Soccer stadium in Huntsville, Alabama, US

Wicks Family Field at Joe Davis Stadium (also known locally as Joe Davis Stadium, and simply, "The Joe") is a soccer stadium in Huntsville, Alabama, United States, and was formerly a minor league baseball stadium. Joe Davis Stadium hosted the Huntsville Stars of the Southern League from 1985 until 2014, and then served as a temporary home for the Stars' successor (the Biloxi Shuckers) in 2015. It currently serves as the home to Huntsville City FC, the MLS Next Pro team owned and operated by Nashville SC.

Built in 1985, the stadium is located on the grounds of Huntsville's former airport, adjacent to Huntsville's main north–south thoroughfare, U.S. Highway 231 (S. Memorial Parkway). The multi-purpose stadium seated 10,488 with 15 air-conditioned skyboxes, with seating capacity reduced to 6,000 following renovations completed in 2023. Ticket offices and the general office are located on the second floor of the stadium. Closed-circuit television above the main concourse allows for viewing of the game while grabbing a bite at the concession stands. In addition to baseball and soccer, Joe W. Davis Stadium has been used for high school football, monster truck rallies, and concerts.

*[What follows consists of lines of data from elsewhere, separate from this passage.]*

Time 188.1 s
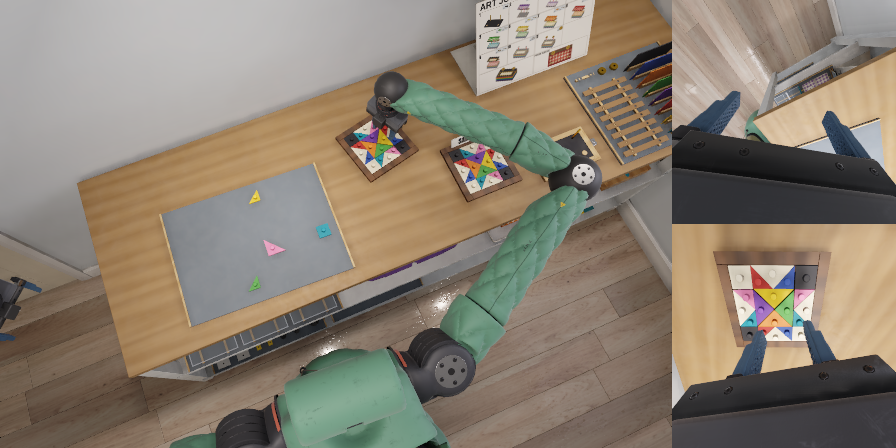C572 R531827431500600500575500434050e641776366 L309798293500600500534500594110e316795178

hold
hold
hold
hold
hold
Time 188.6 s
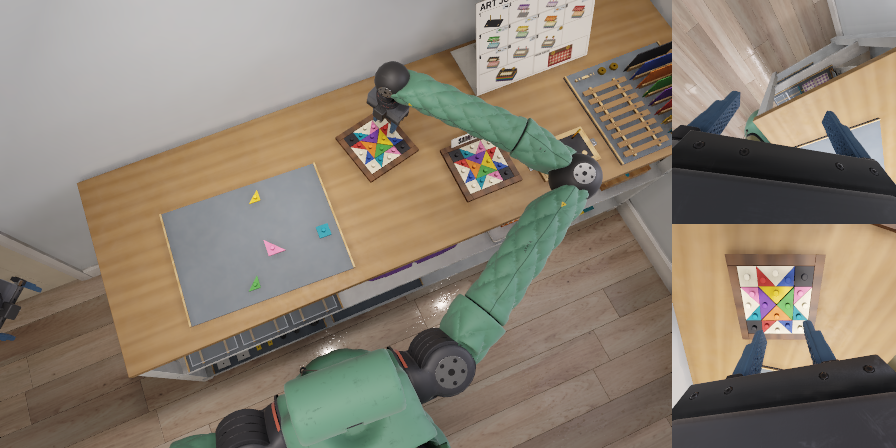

Nicknamed "The Crown Jewel of the Southern League" upon its construction, the stadium was the oldest venue in the league during its final year of operation. This was not due to planned obsolescence, but to the fact that all the League's other teams had built new parks since 1985, especially in the 1990s, during a craze prompted by the critically-acclaimed Oriole Park at Camden Yards, occupied by the Baltimore Orioles.

==History==
===Baseball===
The stadium is named for the longtime mayor of Huntsville, Joe W. Davis, who was instrumental in the city's efforts to construct the stadium. Construction came about in 1984 after Nashville Sounds owner Larry Schmittou purchased the Evansville Triplets with the intent of moving the team in 1985 to Nashville, Tennessee, to effectively elevate his Double-A Sounds to the Triple-A level. As a result of this move, the existing Double-A franchise would need a new home. Schmittou considered a swap that would have sent the Double-A team to Evansville, Indiana to replace the Triplets. Evansville city leaders, though, balked at the requested stadium upgrades, leading Schmittou to seek alternate arrangements, which resulted in him moving the franchise to Huntsville, only some 100 miles away from Nashville. The team became known as the Huntsville Stars, and Schmittou continued to own the franchise until selling it to a local ownership group in 1994.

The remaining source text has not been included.